Minimax optimization of Tuned Mass Dampers under seismic excitation

The present paper concerns the optimal tuning of the free parameters of passive Tuned Mass Damper (TMD) devices, added to benchmark frame structures taken from the literature and subjected to a given deterministic seismic excitation. The tuning procedure is achieved through a numerical optimization approach, namely a Minimax algorithm implemented in a MATLAB environment. Different objective functions have been considered, from both kinematic and energy response indicators of the primary structure. The optimization process is carried-out in time domain, whereby the dynamic response is evaluated numerically by a step-by-step integration based on Newmark’s average acceleration method. In order to assess the efficiency of the proposed methodology and investigate the effectiveness of the so-conceived TMD, several numerical tests on both single- and multi-degree-of-freedom frame structures endowed with a TMD are performed. The salient numerical results are presented in plots and tables. Plots of the optimal TMD parameters (frequency ratio and damping ratio) as a function of mass ratio are reported and graphs showing the seismic response reduction in terms of top-floor displacement are provided.
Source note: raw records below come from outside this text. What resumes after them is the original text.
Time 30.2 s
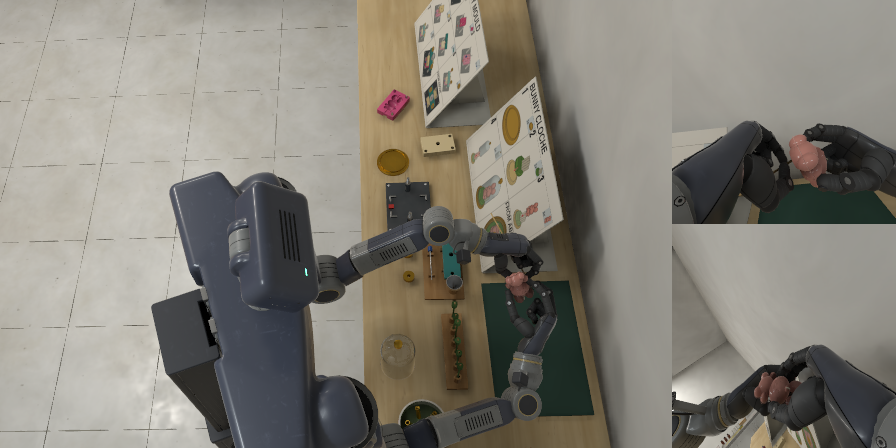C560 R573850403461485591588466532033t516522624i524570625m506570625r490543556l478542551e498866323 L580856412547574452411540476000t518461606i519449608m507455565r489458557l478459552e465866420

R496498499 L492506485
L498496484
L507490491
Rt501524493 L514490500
Tables gathering the optimal TMD parameters and the seismic response reduction at assumed given values of the mass ratio are outlined. Comparisons to results obtained from well-known tuning formulas are provided. The achieved output demonstrates the reliability of the proposed method and shows that, in principle, the design of an optimal TMD device for a specific seismic event is possible. This should have important implications in the framework of adaptive, semi-active and active TMD devices.